企業が従業員をオフィスに戻そうという計画を立てているなか、人事担当者らの頭を悩ませる問題がある。チームにとって一番いい働き方モデルとはどのようなものか、という課題だ。
SpotifyやZillow(米オンライン不動産データベース運営会社)などは、従業員がどこででも仕事ができるハイブリッド型の勤務体系に力を入れている。一方、JPモルガンのジェームズ・ダイモンCEOは、10月までにすべての従業員をマスク着用のうえオフィスに戻したいと考えている。
従業員をオフィス勤務に戻す場合、企業はそのやり方に十分注意する必要がある。従業員を強制的にオフィス勤務に戻そうとすると、企業の労働力の39%が失われる可能性があることが、調査・助言を行うアメリカの会社ガートナーの最新報告で明らかになった。
しかし同社の報告によると、オフィスは残しつつ在宅勤務をするというやり方も、従業員にとっては機能していないことも明らかとなった。
ガートナーの調査では、従業員が在宅またはハイブリッド型の勤務を始めたときに失われる一貫性(継続して仕事を完成させられる環境)、可視性(いろいろなことが見えやすいこと)、セレンディピティ(思いがけない偶然や発見)に注目している。
また、オフィス勤務とのこうしたギャップを埋めようとして人事担当者やマネジメント層がよくとる戦略は、問題を悪化させている傾向があることも分かった。この点に関して、ガートナーの人事プラクティス担当ディレクター、ジェローム・マコウィアックは次のように述べている。

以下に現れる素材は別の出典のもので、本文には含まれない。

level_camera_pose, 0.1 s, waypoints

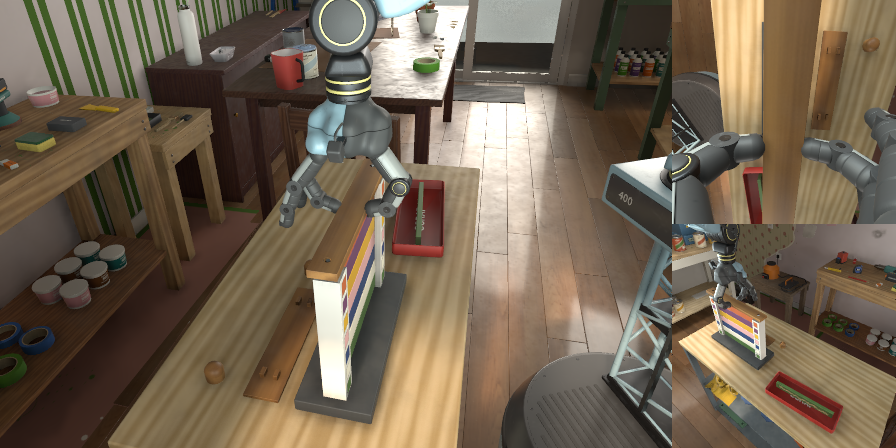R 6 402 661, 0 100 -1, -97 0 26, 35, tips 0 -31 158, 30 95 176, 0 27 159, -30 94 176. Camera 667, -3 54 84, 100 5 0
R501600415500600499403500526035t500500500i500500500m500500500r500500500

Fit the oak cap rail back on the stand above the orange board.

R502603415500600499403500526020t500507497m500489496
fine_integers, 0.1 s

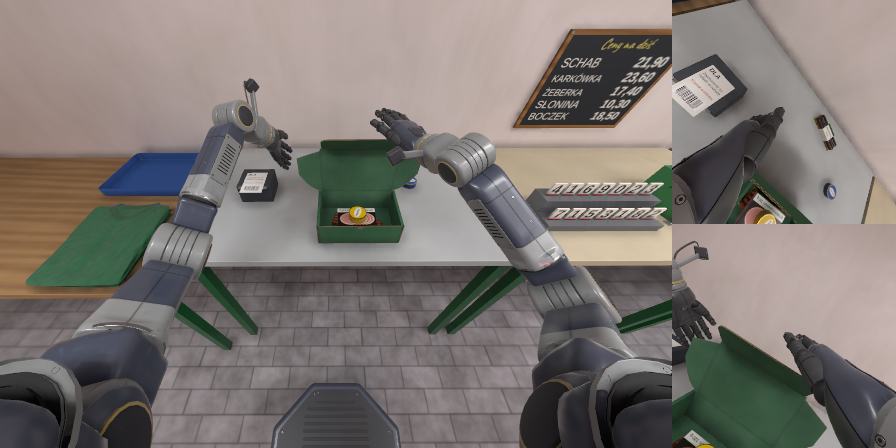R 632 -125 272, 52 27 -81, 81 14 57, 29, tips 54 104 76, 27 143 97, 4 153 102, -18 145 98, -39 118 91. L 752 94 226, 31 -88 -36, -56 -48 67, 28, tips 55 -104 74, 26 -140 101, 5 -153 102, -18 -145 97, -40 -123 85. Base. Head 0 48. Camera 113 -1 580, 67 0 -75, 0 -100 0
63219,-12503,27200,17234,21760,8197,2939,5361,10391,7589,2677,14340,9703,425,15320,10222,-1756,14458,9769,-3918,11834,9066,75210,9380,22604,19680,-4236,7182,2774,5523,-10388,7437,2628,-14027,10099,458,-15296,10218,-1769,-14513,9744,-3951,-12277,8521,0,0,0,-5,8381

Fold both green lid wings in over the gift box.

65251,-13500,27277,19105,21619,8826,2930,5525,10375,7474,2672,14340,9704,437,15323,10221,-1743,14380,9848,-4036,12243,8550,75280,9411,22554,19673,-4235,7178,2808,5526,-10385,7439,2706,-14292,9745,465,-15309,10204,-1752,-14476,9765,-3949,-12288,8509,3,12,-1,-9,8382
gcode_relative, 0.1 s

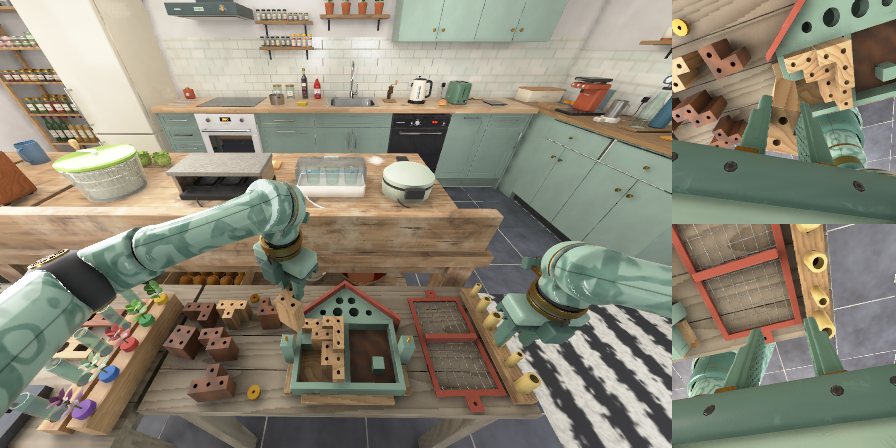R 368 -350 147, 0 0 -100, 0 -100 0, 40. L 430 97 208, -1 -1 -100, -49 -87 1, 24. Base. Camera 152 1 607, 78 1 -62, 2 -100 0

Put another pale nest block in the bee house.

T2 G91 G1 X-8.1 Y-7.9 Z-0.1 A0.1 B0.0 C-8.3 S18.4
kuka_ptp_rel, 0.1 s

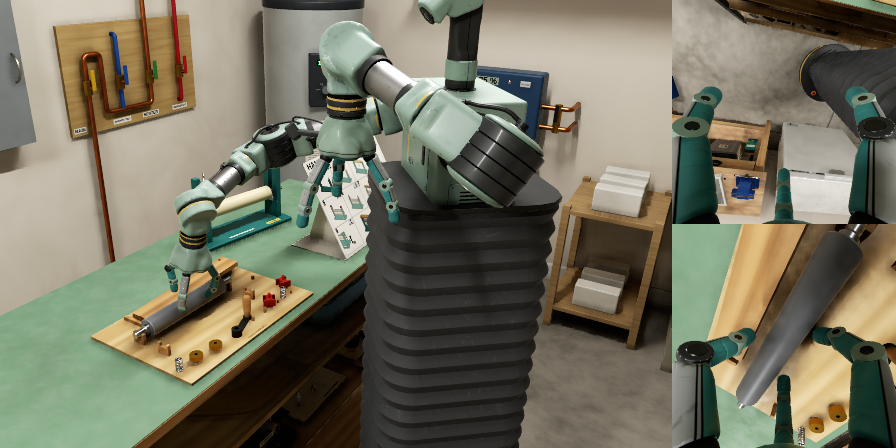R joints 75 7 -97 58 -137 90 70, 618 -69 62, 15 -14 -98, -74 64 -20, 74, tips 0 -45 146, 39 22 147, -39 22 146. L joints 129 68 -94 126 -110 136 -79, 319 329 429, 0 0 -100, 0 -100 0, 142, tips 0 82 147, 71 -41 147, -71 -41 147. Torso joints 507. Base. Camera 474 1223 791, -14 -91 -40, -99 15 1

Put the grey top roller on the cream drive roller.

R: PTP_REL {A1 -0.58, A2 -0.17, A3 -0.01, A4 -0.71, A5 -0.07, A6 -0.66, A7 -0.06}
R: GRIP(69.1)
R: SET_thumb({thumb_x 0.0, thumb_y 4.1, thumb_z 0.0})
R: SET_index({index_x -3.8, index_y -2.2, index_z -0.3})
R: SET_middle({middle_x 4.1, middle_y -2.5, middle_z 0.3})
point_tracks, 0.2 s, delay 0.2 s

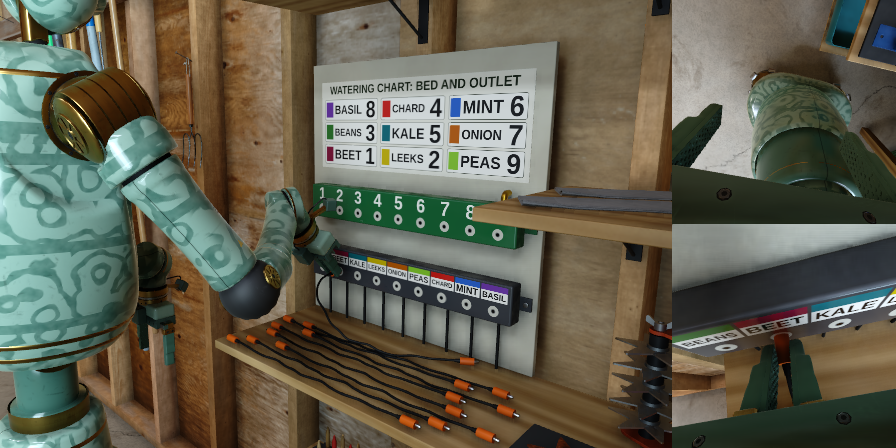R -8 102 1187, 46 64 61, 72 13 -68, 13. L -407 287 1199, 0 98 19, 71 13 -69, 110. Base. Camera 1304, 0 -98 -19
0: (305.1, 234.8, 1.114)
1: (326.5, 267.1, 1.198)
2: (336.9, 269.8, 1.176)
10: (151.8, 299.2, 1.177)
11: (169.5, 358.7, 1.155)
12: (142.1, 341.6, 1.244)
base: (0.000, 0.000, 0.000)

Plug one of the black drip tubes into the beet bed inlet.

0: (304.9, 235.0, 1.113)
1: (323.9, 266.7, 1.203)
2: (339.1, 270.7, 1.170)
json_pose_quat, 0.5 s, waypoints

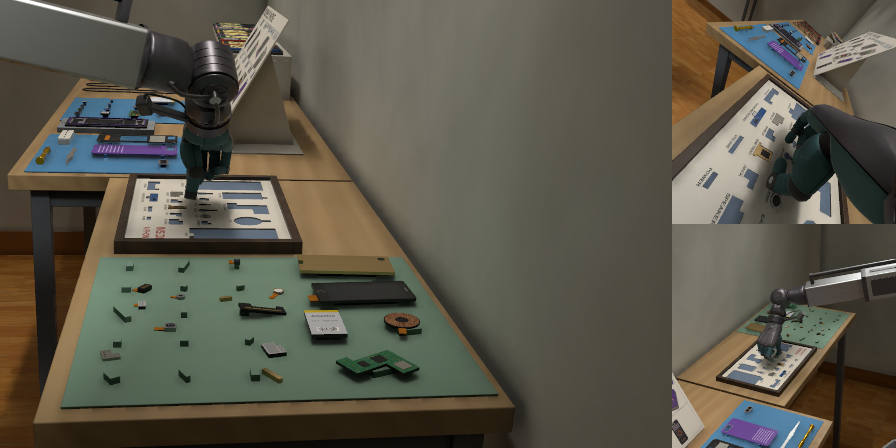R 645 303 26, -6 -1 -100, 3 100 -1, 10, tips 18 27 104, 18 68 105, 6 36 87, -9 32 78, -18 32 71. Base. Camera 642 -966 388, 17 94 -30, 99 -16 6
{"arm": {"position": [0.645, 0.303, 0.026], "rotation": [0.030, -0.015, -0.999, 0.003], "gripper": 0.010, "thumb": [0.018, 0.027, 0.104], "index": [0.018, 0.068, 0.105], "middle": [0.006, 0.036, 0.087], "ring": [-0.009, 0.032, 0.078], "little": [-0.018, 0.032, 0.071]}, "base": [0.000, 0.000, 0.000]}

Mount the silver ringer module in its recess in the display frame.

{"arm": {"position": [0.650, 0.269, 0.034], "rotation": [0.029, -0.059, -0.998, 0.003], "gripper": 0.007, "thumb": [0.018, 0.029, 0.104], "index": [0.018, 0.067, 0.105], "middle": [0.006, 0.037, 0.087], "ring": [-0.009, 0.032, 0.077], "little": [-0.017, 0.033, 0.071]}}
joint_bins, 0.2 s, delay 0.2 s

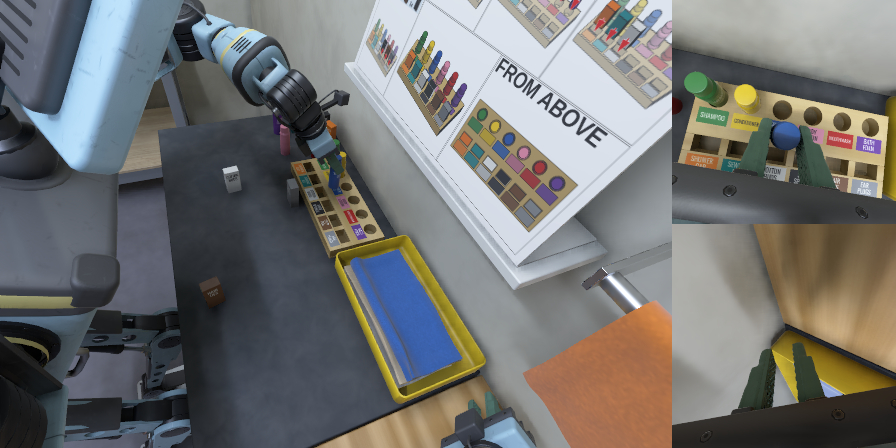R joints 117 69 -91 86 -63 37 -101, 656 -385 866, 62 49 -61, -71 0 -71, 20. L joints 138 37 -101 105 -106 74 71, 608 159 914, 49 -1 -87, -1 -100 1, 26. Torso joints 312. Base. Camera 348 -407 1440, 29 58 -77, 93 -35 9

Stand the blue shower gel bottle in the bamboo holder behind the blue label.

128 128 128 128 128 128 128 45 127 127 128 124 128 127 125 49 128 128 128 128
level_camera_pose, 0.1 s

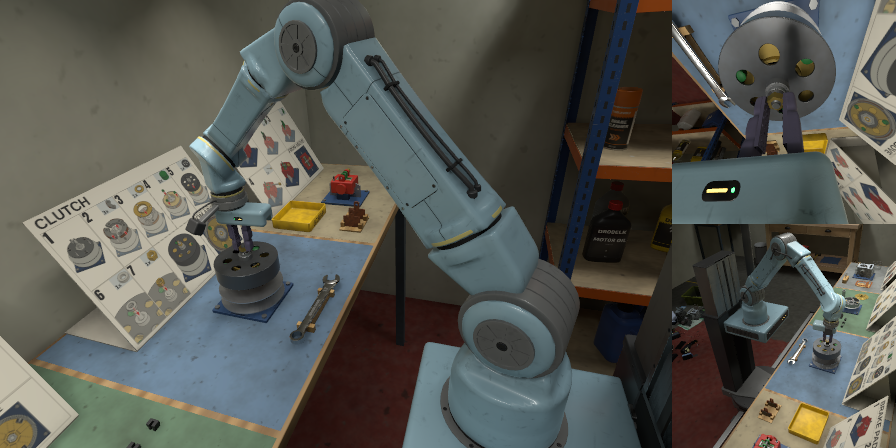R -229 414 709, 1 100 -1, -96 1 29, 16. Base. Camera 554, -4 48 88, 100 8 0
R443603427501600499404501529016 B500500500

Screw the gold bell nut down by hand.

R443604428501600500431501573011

「組織はこれまで、自分たちが知っている知識を何とか活かして問題に対処しようとしてきましたが、オフィス勤務での方針をハイブリッド型勤務にただ当てはめるより、古い習慣はいったん捨てて、働き方について根本的なところを考え直す必要があります」
本稿ではガートナーのレポートの中から、すべての人事担当者が、従業員をオフィス勤務へ戻す決定をする前に確認すべき点について書かれた3つのスライドをピックアップして紹介する。
(出所)ガートナー
従業員は現在の労働環境に疲れ切っている。
この調査では、会議の増加、オフラインだった仕事がオンラインへ移ったこと、仕事を監視されていることなどが、従業員の疲労を増幅させる主な要因であることが分かった。
(出所)ガートナー
燃え尽き症候群は、こうした疲労の大きな原因だ。Spotify、TIAA(米大手金融サービス)、フェイスブックなどが採用しているハイブリッド型の勤務体系は、柔軟性を受け入れる未来を予感させるが、適切に運用しなければ必ずしも良い結果につながるとは限らない。
燃え尽き症候群の増加は、同じ職場に留まる意向、従業員の参画度、自発的に働く積極性、革新的な活動に悪影響を及ぼす可能性があるとガートナーは強調する。
(出所)ガートナー
会議、コラボレーション、生産性のマネジメントの仕方を構造的・戦略的に見直す必要がある、とガートナーは伝えている。
そのためには、仕事の進め方を見直し、勤務時間に柔軟性を持たせることが必要だと、この調査は述べている。このような人中心の働き方にシフトすることで、疲労を軽減し、スムーズなコラボレーションを可能にし、従業員が同じ職場に留まる意向を強めることになるだろう。